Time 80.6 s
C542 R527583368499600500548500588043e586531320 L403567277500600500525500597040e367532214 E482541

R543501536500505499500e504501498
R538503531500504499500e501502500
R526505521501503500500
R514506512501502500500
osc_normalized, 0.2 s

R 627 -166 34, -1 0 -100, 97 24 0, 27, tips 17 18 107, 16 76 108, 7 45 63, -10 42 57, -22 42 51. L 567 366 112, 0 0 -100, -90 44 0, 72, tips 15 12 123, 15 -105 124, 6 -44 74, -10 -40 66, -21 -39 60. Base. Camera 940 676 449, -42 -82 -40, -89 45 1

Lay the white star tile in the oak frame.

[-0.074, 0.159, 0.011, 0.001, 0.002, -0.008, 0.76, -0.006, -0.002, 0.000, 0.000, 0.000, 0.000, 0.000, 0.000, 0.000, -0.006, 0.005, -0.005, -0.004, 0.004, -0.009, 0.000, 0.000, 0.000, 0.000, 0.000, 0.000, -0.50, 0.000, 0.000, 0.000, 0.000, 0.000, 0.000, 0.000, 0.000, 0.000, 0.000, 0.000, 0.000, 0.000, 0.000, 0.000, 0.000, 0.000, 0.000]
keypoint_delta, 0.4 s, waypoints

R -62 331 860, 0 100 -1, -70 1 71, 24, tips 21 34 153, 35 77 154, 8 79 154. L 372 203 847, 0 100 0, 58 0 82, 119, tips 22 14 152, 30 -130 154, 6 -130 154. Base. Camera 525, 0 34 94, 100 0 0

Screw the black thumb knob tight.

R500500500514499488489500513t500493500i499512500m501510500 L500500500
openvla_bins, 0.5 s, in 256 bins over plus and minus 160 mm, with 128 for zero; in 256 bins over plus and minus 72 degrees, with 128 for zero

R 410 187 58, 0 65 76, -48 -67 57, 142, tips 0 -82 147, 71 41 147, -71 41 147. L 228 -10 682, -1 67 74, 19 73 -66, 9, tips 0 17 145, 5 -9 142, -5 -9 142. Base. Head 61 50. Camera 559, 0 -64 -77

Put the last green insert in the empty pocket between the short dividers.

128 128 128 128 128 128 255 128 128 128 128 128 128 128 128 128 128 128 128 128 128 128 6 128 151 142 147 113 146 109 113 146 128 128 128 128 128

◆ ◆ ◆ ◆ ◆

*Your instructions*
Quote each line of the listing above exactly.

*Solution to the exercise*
Time 80.6 s
C542 R527583368499600500548500588043e586531320 L403567277500600500525500597040e367532214 E482541

R543501536500505499500e504501498
R538503531500504499500e501502500
R526505521501503500500
R514506512501502500500
osc_normalized, 0.2 s

R 627 -166 34, -1 0 -100, 97 24 0, 27, tips 17 18 107, 16 76 108, 7 45 63, -10 42 57, -22 42 51. L 567 366 112, 0 0 -100, -90 44 0, 72, tips 15 12 123, 15 -105 124, 6 -44 74, -10 -40 66, -21 -39 60. Base. Camera 940 676 449, -42 -82 -40, -89 45 1

Lay the white star tile in the oak frame.

[-0.074, 0.159, 0.011, 0.001, 0.002, -0.008, 0.76, -0.006, -0.002, 0.000, 0.000, 0.000, 0.000, 0.000, 0.000, 0.000, -0.006, 0.005, -0.005, -0.004, 0.004, -0.009, 0.000, 0.000, 0.000, 0.000, 0.000, 0.000, -0.50, 0.000, 0.000, 0.000, 0.000, 0.000, 0.000, 0.000, 0.000, 0.000, 0.000, 0.000, 0.000, 0.000, 0.000, 0.000, 0.000, 0.000, 0.000]
keypoint_delta, 0.4 s, waypoints

R -62 331 860, 0 100 -1, -70 1 71, 24, tips 21 34 153, 35 77 154, 8 79 154. L 372 203 847, 0 100 0, 58 0 82, 119, tips 22 14 152, 30 -130 154, 6 -130 154. Base. Camera 525, 0 34 94, 100 0 0

Screw the black thumb knob tight.

R500500500514499488489500513t500493500i499512500m501510500 L500500500
openvla_bins, 0.5 s, in 256 bins over plus and minus 160 mm, with 128 for zero; in 256 bins over plus and minus 72 degrees, with 128 for zero

R 410 187 58, 0 65 76, -48 -67 57, 142, tips 0 -82 147, 71 41 147, -71 41 147. L 228 -10 682, -1 67 74, 19 73 -66, 9, tips 0 17 145, 5 -9 142, -5 -9 142. Base. Head 61 50. Camera 559, 0 -64 -77

Put the last green insert in the empty pocket between the short dividers.

128 128 128 128 128 128 255 128 128 128 128 128 128 128 128 128 128 128 128 128 128 128 6 128 151 142 147 113 146 109 113 146 128 128 128 128 128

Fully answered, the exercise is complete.